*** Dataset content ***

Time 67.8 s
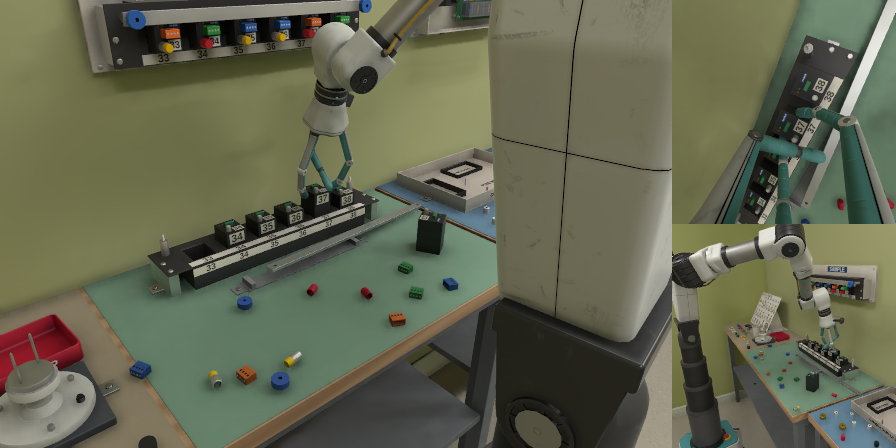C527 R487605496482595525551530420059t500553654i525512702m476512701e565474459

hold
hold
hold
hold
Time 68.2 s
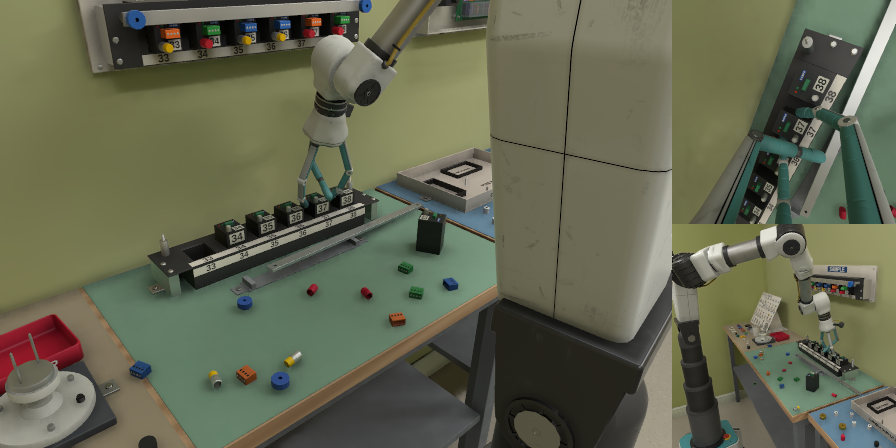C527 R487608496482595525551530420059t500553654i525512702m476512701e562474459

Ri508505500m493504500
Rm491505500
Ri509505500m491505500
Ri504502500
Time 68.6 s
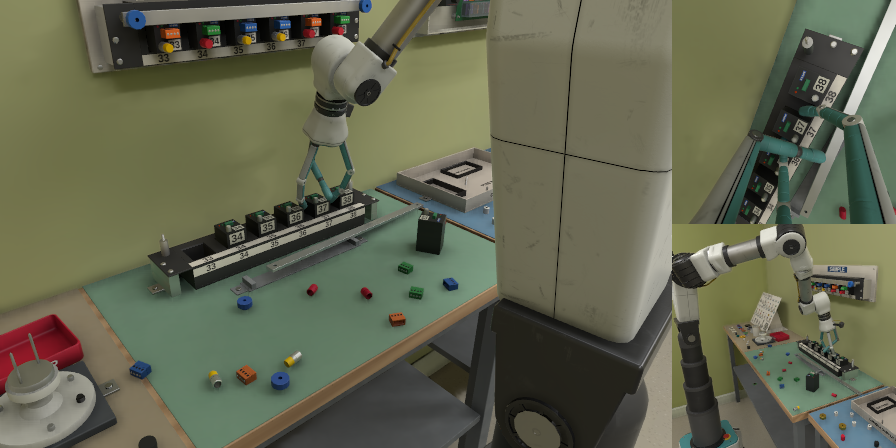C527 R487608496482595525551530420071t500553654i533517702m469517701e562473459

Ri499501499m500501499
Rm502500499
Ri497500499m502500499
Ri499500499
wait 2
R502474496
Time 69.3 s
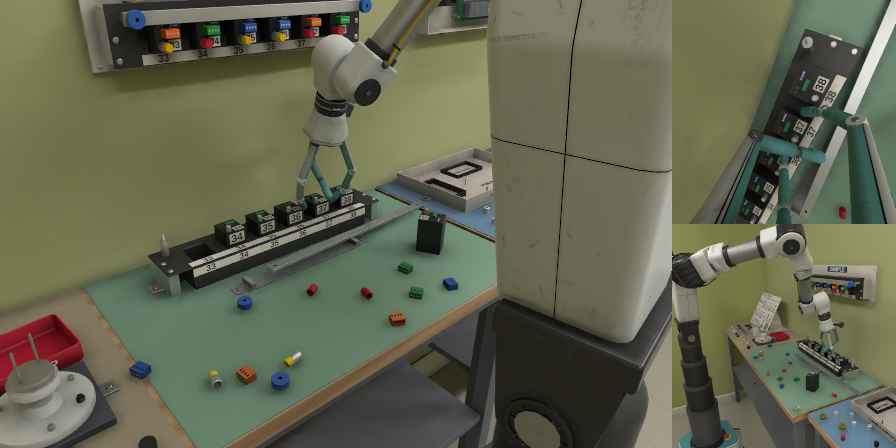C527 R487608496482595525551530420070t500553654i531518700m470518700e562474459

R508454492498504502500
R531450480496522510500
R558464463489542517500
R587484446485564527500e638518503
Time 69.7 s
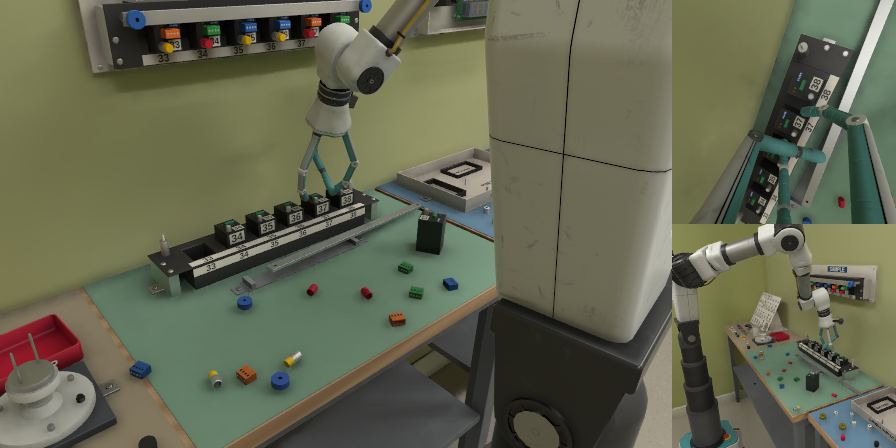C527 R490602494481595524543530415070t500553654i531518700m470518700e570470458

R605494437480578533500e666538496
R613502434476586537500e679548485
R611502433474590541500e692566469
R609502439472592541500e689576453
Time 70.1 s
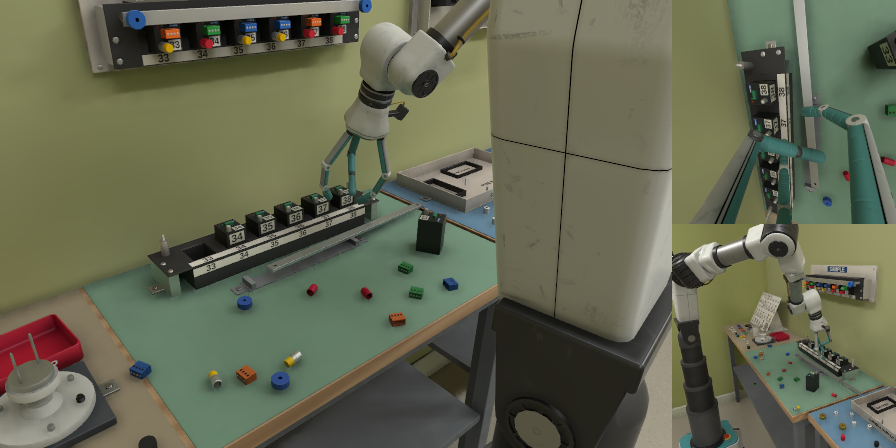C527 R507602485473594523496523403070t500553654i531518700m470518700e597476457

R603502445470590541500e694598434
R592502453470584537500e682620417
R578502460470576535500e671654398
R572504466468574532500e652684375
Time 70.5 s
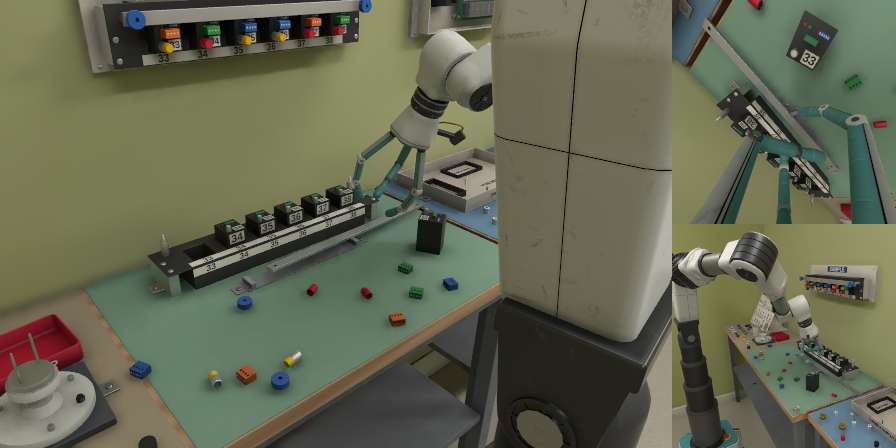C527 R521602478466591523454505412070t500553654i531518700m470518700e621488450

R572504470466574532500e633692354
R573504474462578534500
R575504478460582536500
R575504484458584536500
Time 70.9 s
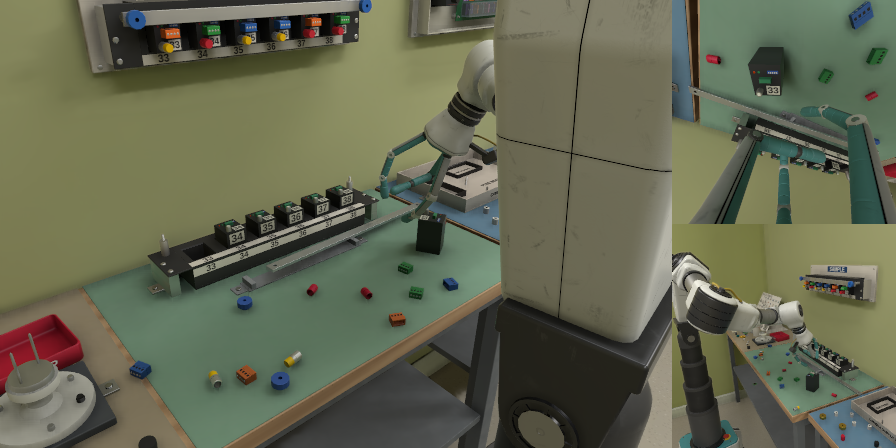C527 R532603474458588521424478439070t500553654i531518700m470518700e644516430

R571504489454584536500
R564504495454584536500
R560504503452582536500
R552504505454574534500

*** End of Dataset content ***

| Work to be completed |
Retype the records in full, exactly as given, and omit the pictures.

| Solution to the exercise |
Time 67.8 s
C527 R487605496482595525551530420059t500553654i525512702m476512701e565474459

hold
hold
hold
hold
Time 68.2 s
C527 R487608496482595525551530420059t500553654i525512702m476512701e562474459

Ri508505500m493504500
Rm491505500
Ri509505500m491505500
Ri504502500
Time 68.6 s
C527 R487608496482595525551530420071t500553654i533517702m469517701e562473459

Ri499501499m500501499
Rm502500499
Ri497500499m502500499
Ri499500499
wait 2
R502474496
Time 69.3 s
C527 R487608496482595525551530420070t500553654i531518700m470518700e562474459

R508454492498504502500
R531450480496522510500
R558464463489542517500
R587484446485564527500e638518503
Time 69.7 s
C527 R490602494481595524543530415070t500553654i531518700m470518700e570470458

R605494437480578533500e666538496
R613502434476586537500e679548485
R611502433474590541500e692566469
R609502439472592541500e689576453
Time 70.1 s
C527 R507602485473594523496523403070t500553654i531518700m470518700e597476457

R603502445470590541500e694598434
R592502453470584537500e682620417
R578502460470576535500e671654398
R572504466468574532500e652684375
Time 70.5 s
C527 R521602478466591523454505412070t500553654i531518700m470518700e621488450

R572504470466574532500e633692354
R573504474462578534500
R575504478460582536500
R575504484458584536500
Time 70.9 s
C527 R532603474458588521424478439070t500553654i531518700m470518700e644516430

R571504489454584536500
R564504495454584536500
R560504503452582536500
R552504505454574534500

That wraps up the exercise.